Here are logs without reconnect_interval parameter explicitly defined:

Nov 05 11:08:37.339 ha1 pacemaker-controld  [4649]
(lrmd_api_disconnect at lrmd_client.c:1640)     info: Disconnecting TLS
qnetd executor connection

Nov 05 11:08:37.339 ha1 pacemaker-controld  [4649]
(lrmd_tls_connection_destroy at lrmd_client.c:562)      info: TLS
connection destroyed

Nov 05 11:08:37.339 ha1 pacemaker-controld  [4649]
(remote_lrm_op_callback at controld_remote_ra.c:578)    error: Lost
connection to Pacemaker Remote node qnetd

Nov 05 11:08:37.339 ha1 pacemaker-controld  [4649]
(lrmd_api_disconnect at lrmd_client.c:1640)     info: Disconnecting TLS
qnetd executor connection

...
Nov 05 11:08:37.355 ha1 pacemaker-schedulerd[4648]
(unpack_rsc_op_failure at unpack.c:3022)        warning: Unexpected result
(error) was recorded for monitor of qnetd on ha1 at Nov  5 11:08:37 2021
| rc=1 id=qnetd_last_failure_0

Nov 05 11:08:37.355 ha1 pacemaker-schedulerd[4648]
(pe_fence_node at unpack.c:143)         warning: Remote node qnetd will be
fenced: remote connection is unrecoverable

Nov 05 11:08:37.355 ha1 pacemaker-schedulerd[4648]
(RecurringOp at pcmk_sched_native.c:855)        info:  Start recurring
monitor (10s) for qnetd on ha1

Nov 05 11:08:37.355 ha1 pacemaker-schedulerd[4648]
(stage6 at pcmk_sched_allocate.c:1634)  warning: Scheduling Node qnetd for
STONITH

Nov 05 11:08:37.355 ha1 pacemaker-schedulerd[4648]
(log_list_item at output_log.c:198)     notice: Actions: Fence (reboot)
qnetd 'remote connection is unrecoverable'

Nov 05 11:08:37.355 ha1 pacemaker-schedulerd[4648]
(rsc_action_default at pcmk_output.c:928)       info: Leave   stonith_sbd
     (Started ha2)

Nov 05 11:08:37.355 ha1 pacemaker-schedulerd[4648]
(log_list_item at output_log.c:198)     notice: Actions: Recover    qnetd
         (   ha1 )

...
Nov 05 11:08:37.363 ha1 pacemaker-fenced    [4645]
(can_fence_host_with_device at fenced_commands.c:1784)  notice: stonith_sbd
is not eligible to fence (reboot) qnetd: static-list

...
Nov 05 11:08:37.375 ha1 pacemaker-fenced    [4645]
(stonith_choose_peer at fenced_remote.c:1301)   notice: Couldn't find
anyone to fence (reboot) qnetd using any device

...
Nov 05 11:08:37.379 ha1 pacemaker-fenced    [4645]
(remote_op_done at fenced_remote.c:544)         error: Operation 'reboot'
targeting qnetd by unknown node for pacemaker-controld.4649 at ha1: No such
device | id=260f5b86

Nov 05 11:08:37.379 ha1 pacemaker-controld  [4649]
(tengine_stonith_callback at controld_fencing.c:721)    notice: Stonith
operation 2/2:2:0:809530af-8cc5-4ff5-9193-bfd2ddc6a442: No such device (-19)

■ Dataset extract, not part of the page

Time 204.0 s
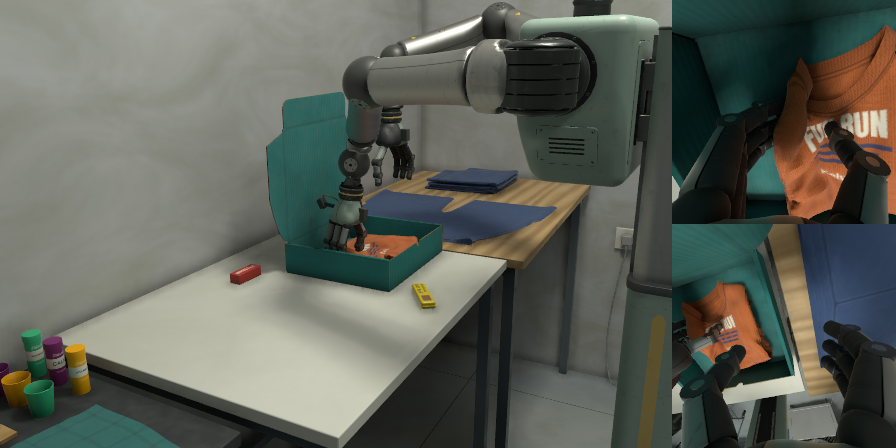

Nov 05 11:08:37.379 ha1 pacemaker-controld  [4649]
(tengine_stonith_callback at controld_fencing.c:797)    notice: Stonith
operation 2 for qnetd failed (No such device): aborting transition.

... and still

Nov 05 11:08:37.467 ha1 pacemaker-schedulerd[4648]
(RecurringOp at pcmk_sched_native.c:855)        info:  Start recurring
monitor (10s) for qnetd on ha1

Nov 05 11:08:37.467 ha1 pacemaker-schedulerd[4648]
(rsc_action_default at pcmk_output.c:928)       info: Leave   stonith_sbd
     (Started ha2)

Nov 05 11:08:37.467 ha1 pacemaker-schedulerd[4648]
(log_list_item at output_log.c:198)     notice: Actions: Start      qnetd
         (   ha1 )

Which fails and it moves to ha2.

The difference seems to be reconnect_interval parameter. If it is
present in remote resource definition, pacemaker will not proceed after
failed fencing.

As there is no real documentation how it is supposed to work I do not
know whether all of this is a bug or not. But one is certainly sure -
when connection to remote node is lost the first thing pacemaker does is
to fence it and only then initiate any recovery action.